As I mentioned in a separate post, it would be nice to see a critical edition of the Dawson produced, not only the revised version of 1951, but the original as well. Would it receive more performances? I think it would, but given the fact that you mentioned about conductors, especially young ones, they’d rather perform the umpteenth performance of a Mahler symphony than venture into unknown territory. The few who will risk doing this work and others like it are those who don’t seek fame for themselves, but only to be the messenger delivering music that cries to be heard.
Kevin Scott says
First, you forgot one other African-American composer who wrote a symphony during this time period (1930s), namely James P. Johnson, whose Harlem Symphony has recently received some performances, due in part to Marin Alsop’s pioneering recording when she helmed the Concordia Orchestra. A recent performance by the Oakland Civic Orchestra attests to the importance of this work which is far more jazzy than the Still and, in many ways, more unbridled in terms of structure than either the Dawson or Price symphonies.

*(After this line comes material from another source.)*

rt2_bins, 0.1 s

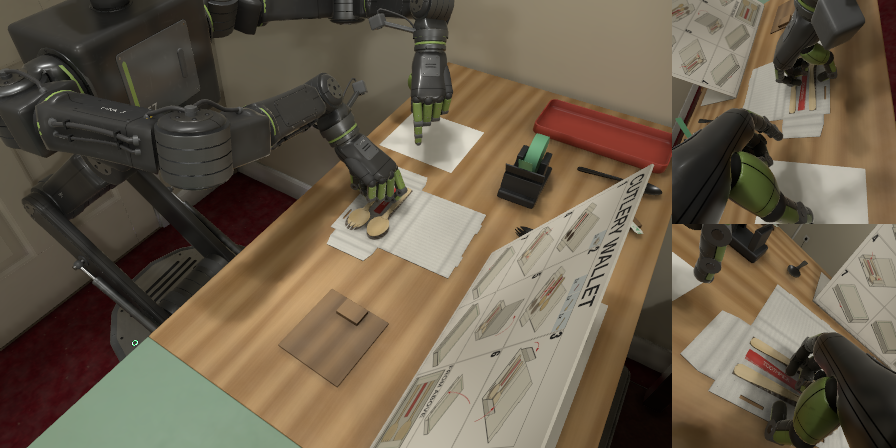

Second, what Marty mentioned above raises a very pertinent point regarding the Dawson. In the liner notes for Stokowski’s recording, the annotator (whose name escapes me at the moment) mentions that Dawson tried to obtain successive performances after Stoki’s premiere, but mentions that he had some frustrating experiences which I, along with many others, are curious about. That said, he put the symphony aside until the 1950s when, after a trip to Africa, decided to revise the work and infuse it with some of the rhythms he heard on his sojourn. This revised version is the one that Stokowski re-premiered and recorded with American Symphony Orchestra for American Decca (now currently available on Deutsche Grammophon). I concur with Marty that a definitive version should be made, not only of the revised version but the original one as well. At this point it should generate the interest of the right conductors who don’t want to do the umpteenth performance of Beethoven, Mahler and Bruckner (yeah, it seems that most conductors don’t do Tchaikovsky as often as they once did fifty years ago).